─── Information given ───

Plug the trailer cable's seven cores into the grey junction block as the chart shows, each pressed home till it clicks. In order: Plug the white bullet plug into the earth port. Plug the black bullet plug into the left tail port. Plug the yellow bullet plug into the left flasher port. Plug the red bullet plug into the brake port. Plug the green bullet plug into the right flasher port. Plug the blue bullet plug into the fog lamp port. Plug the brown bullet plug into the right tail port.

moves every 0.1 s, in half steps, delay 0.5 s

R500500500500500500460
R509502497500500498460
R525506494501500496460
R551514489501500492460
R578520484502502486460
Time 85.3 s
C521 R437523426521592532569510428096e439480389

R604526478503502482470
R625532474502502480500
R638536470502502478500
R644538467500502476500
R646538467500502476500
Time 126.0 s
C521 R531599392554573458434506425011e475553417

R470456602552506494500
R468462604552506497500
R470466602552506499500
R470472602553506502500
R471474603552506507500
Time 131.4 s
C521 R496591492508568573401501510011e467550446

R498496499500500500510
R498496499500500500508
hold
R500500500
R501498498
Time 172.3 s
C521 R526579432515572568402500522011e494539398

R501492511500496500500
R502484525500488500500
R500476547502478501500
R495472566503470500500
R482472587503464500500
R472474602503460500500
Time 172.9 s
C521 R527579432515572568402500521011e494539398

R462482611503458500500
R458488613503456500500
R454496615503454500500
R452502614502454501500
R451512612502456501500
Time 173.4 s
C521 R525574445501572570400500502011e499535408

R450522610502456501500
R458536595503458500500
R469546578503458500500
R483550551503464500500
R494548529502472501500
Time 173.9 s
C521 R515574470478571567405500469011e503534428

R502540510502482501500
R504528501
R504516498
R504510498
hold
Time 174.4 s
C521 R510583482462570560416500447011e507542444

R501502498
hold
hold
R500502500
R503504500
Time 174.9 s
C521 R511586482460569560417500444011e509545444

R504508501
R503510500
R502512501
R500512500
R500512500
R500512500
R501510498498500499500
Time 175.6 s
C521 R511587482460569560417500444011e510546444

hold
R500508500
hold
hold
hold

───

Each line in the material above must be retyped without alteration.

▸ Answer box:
Plug the trailer cable's seven cores into the grey junction block as the chart shows, each pressed home till it clicks. In order: Plug the white bullet plug into the earth port. Plug the black bullet plug into the left tail port. Plug the yellow bullet plug into the left flasher port. Plug the red bullet plug into the brake port. Plug the green bullet plug into the right flasher port. Plug the blue bullet plug into the fog lamp port. Plug the brown bullet plug into the right tail port.

moves every 0.1 s, in half steps, delay 0.5 s

R500500500500500500460
R509502497500500498460
R525506494501500496460
R551514489501500492460
R578520484502502486460
Time 85.3 s
C521 R437523426521592532569510428096e439480389

R604526478503502482470
R625532474502502480500
R638536470502502478500
R644538467500502476500
R646538467500502476500
Time 126.0 s
C521 R531599392554573458434506425011e475553417

R470456602552506494500
R468462604552506497500
R470466602552506499500
R470472602553506502500
R471474603552506507500
Time 131.4 s
C521 R496591492508568573401501510011e467550446

R498496499500500500510
R498496499500500500508
hold
R500500500
R501498498
Time 172.3 s
C521 R526579432515572568402500522011e494539398

R501492511500496500500
R502484525500488500500
R500476547502478501500
R495472566503470500500
R482472587503464500500
R472474602503460500500
Time 172.9 s
C521 R527579432515572568402500521011e494539398

R462482611503458500500
R458488613503456500500
R454496615503454500500
R452502614502454501500
R451512612502456501500
Time 173.4 s
C521 R525574445501572570400500502011e499535408

R450522610502456501500
R458536595503458500500
R469546578503458500500
R483550551503464500500
R494548529502472501500
Time 173.9 s
C521 R515574470478571567405500469011e503534428

R502540510502482501500
R504528501
R504516498
R504510498
hold
Time 174.4 s
C521 R510583482462570560416500447011e507542444

R501502498
hold
hold
R500502500
R503504500
Time 174.9 s
C521 R511586482460569560417500444011e509545444

R504508501
R503510500
R502512501
R500512500
R500512500
R500512500
R501510498498500499500
Time 175.6 s
C521 R511587482460569560417500444011e510546444

hold
R500508500
hold
hold
hold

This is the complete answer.